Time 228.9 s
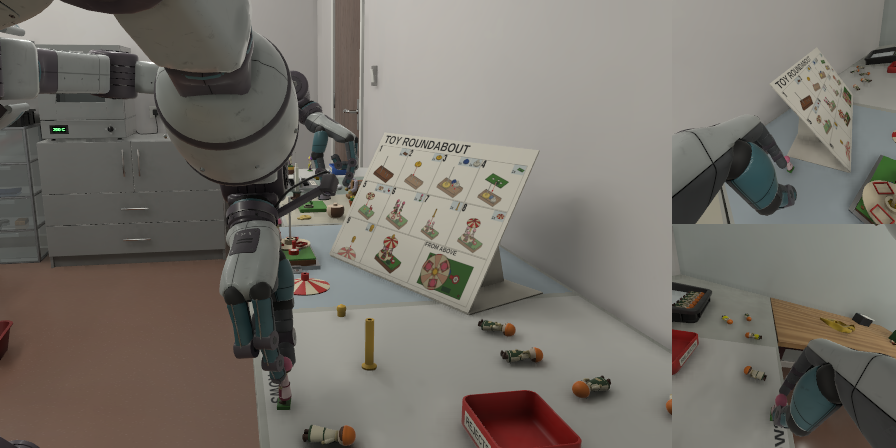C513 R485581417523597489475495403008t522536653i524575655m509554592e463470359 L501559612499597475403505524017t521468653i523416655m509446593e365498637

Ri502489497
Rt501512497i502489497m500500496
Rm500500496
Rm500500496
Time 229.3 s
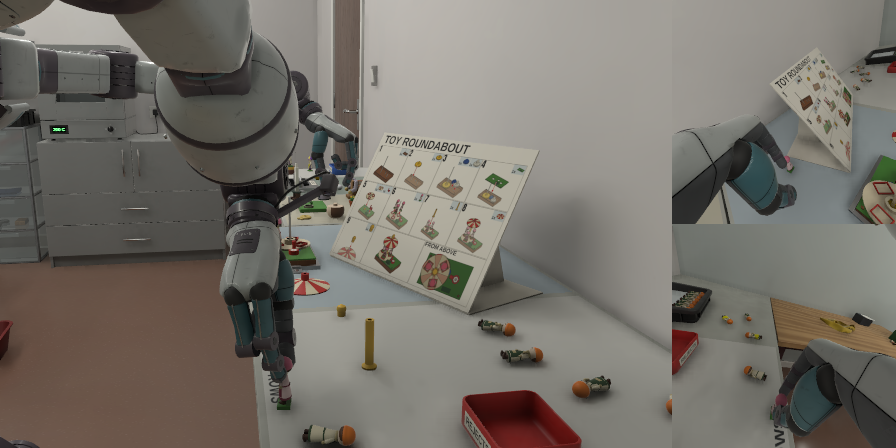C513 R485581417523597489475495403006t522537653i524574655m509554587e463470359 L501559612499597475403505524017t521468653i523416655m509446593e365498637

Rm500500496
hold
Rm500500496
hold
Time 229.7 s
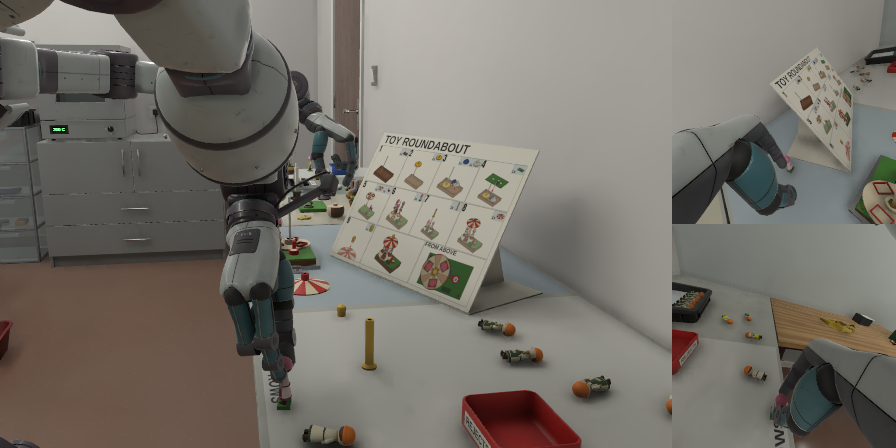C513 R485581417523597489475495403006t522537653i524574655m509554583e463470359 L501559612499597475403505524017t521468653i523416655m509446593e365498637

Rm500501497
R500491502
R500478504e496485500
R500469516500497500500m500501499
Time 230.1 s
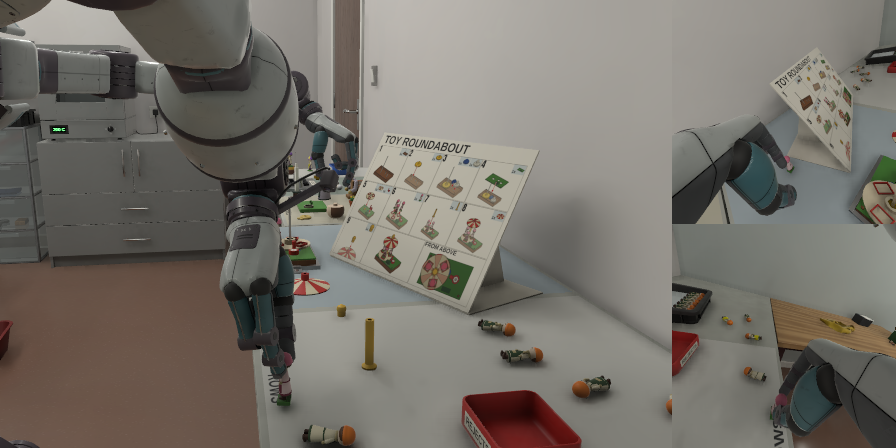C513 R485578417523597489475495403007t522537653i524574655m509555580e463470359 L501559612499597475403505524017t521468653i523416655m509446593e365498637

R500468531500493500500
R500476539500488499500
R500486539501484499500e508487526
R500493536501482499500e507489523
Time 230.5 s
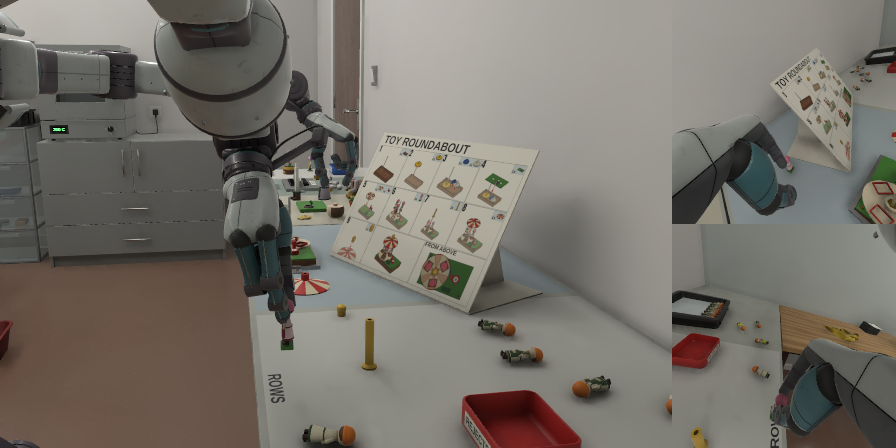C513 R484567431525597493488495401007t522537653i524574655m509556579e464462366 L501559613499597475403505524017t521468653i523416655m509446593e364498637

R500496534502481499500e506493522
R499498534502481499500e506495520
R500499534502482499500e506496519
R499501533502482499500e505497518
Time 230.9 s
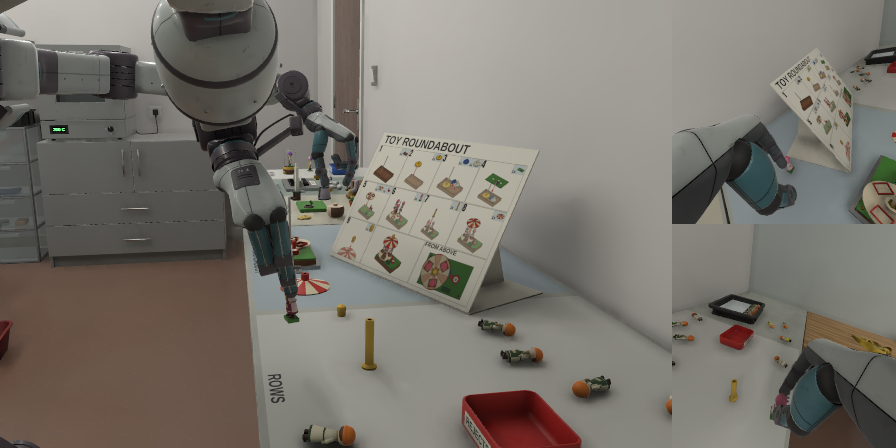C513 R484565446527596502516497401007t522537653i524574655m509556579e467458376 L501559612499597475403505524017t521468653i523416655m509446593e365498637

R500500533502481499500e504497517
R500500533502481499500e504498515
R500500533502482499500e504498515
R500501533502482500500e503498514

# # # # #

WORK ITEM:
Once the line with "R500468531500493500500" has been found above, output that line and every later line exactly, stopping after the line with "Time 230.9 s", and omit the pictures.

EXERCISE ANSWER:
R500468531500493500500
R500476539500488499500
R500486539501484499500e508487526
R500493536501482499500e507489523
Time 230.5 s
C513 R484567431525597493488495401007t522537653i524574655m509556579e464462366 L501559613499597475403505524017t521468653i523416655m509446593e364498637

R500496534502481499500e506493522
R499498534502481499500e506495520
R500499534502482499500e506496519
R499501533502482499500e505497518
Time 230.9 s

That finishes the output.